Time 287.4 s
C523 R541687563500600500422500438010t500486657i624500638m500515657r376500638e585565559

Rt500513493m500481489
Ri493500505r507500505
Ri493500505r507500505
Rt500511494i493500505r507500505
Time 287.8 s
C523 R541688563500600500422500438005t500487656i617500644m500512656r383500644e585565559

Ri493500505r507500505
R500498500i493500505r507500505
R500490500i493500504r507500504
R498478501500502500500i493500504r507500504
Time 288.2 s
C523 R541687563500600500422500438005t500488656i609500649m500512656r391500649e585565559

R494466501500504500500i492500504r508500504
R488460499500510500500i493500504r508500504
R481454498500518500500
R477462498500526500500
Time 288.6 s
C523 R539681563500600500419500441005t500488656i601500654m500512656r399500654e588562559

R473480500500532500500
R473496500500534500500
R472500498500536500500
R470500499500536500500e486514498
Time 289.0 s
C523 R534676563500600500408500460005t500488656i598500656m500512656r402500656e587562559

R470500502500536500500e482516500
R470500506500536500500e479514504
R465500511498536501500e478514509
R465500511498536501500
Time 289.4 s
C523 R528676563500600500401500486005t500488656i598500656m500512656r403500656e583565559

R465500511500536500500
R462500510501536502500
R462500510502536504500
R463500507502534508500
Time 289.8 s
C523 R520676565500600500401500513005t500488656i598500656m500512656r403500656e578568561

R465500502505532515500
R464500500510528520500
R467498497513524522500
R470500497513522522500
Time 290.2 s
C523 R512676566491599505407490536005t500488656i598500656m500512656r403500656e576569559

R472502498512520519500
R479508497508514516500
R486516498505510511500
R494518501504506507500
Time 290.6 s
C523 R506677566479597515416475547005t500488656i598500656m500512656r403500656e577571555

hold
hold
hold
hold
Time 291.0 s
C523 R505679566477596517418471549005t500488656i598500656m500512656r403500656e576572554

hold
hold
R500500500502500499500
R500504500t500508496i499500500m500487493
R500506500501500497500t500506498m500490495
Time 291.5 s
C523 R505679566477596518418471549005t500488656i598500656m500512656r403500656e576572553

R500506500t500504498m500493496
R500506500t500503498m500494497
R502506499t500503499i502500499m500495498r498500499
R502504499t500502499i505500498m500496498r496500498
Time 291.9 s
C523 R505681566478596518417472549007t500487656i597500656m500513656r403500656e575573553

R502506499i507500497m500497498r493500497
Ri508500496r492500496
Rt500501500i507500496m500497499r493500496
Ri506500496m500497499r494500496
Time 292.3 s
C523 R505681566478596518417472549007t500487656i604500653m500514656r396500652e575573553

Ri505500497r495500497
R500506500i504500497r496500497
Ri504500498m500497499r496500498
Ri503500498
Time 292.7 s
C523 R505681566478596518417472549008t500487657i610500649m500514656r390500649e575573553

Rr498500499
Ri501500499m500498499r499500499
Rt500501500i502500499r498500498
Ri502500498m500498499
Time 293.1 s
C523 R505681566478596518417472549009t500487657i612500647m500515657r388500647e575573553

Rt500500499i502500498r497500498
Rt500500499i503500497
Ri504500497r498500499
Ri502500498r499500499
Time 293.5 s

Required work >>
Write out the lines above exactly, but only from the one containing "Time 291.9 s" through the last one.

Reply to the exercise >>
Time 291.9 s
C523 R505681566478596518417472549007t500487656i597500656m500513656r403500656e575573553

R502506499i507500497m500497498r493500497
Ri508500496r492500496
Rt500501500i507500496m500497499r493500496
Ri506500496m500497499r494500496
Time 292.3 s
C523 R505681566478596518417472549007t500487656i604500653m500514656r396500652e575573553

Ri505500497r495500497
R500506500i504500497r496500497
Ri504500498m500497499r496500498
Ri503500498
Time 292.7 s
C523 R505681566478596518417472549008t500487657i610500649m500514656r390500649e575573553

Rr498500499
Ri501500499m500498499r499500499
Rt500501500i502500499r498500498
Ri502500498m500498499
Time 293.1 s
C523 R505681566478596518417472549009t500487657i612500647m500515657r388500647e575573553

Rt500500499i502500498r497500498
Rt500500499i503500497
Ri504500497r498500499
Ri502500498r499500499
Time 293.5 s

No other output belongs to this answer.